1 Pervasive enough to be invisible, powerful enough to disrupt, if not destroy, the shape and substance of our lives, weather is a wonder worthy of our admiration (if not, indeed, our worship). Yet the weather comes and goes so quickly our direct regard of it seldom relaxes into a steady contemplation of the lessons it may carry. The natural landscape remembers the weather’s whims, of course, but (except after the most extreme outbursts) wears them with such nonchalance we hardly notice.
2 A good portion of wisdom is the knowledge that truth is never a fact but always a force; it arrives in our lives like the weather, assured and unpredictable, a resource and a danger.

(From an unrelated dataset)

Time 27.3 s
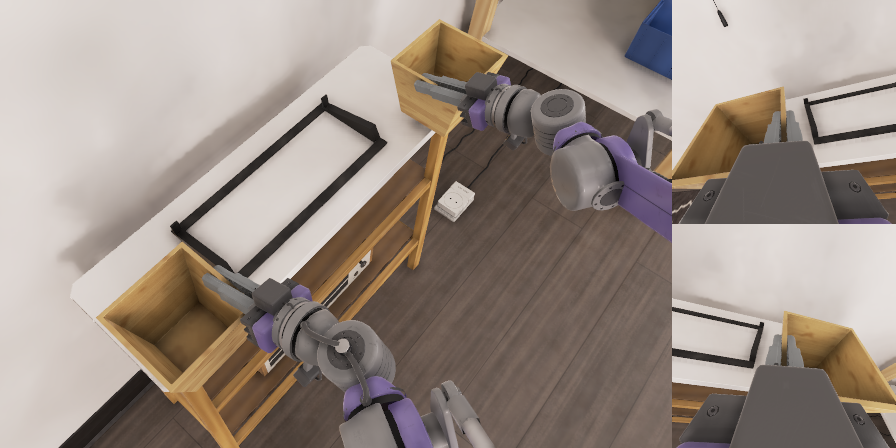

Is there a watching in the world—a wakefulness—attentive to our thoughts and deeds? All of us, at one time or another, have intuited such intent to some vague presence outside ourselves. The feeling can be provoked—quite readily, in fact—by a landscape (a sylvan setting might provide it, or any spring or fall of water), for there are places that seem alive with apprehensions, as if things gone are still waiting there. Often we can sense such strange advertence to our being in the suspended animation of a fully-moonlit night, or in the eerie surround of profound quiet. Silence can seem so alert. We could assign our sensitivity to mere anxiety, but there are times, I’m certain, when our anxiety is summoned by an unseen audience. In the shadow of its vigilance (whatever its meaning, intention, or intelligence), the very idea of the holy takes root, as the world urges us to repay its watchfulness in kind.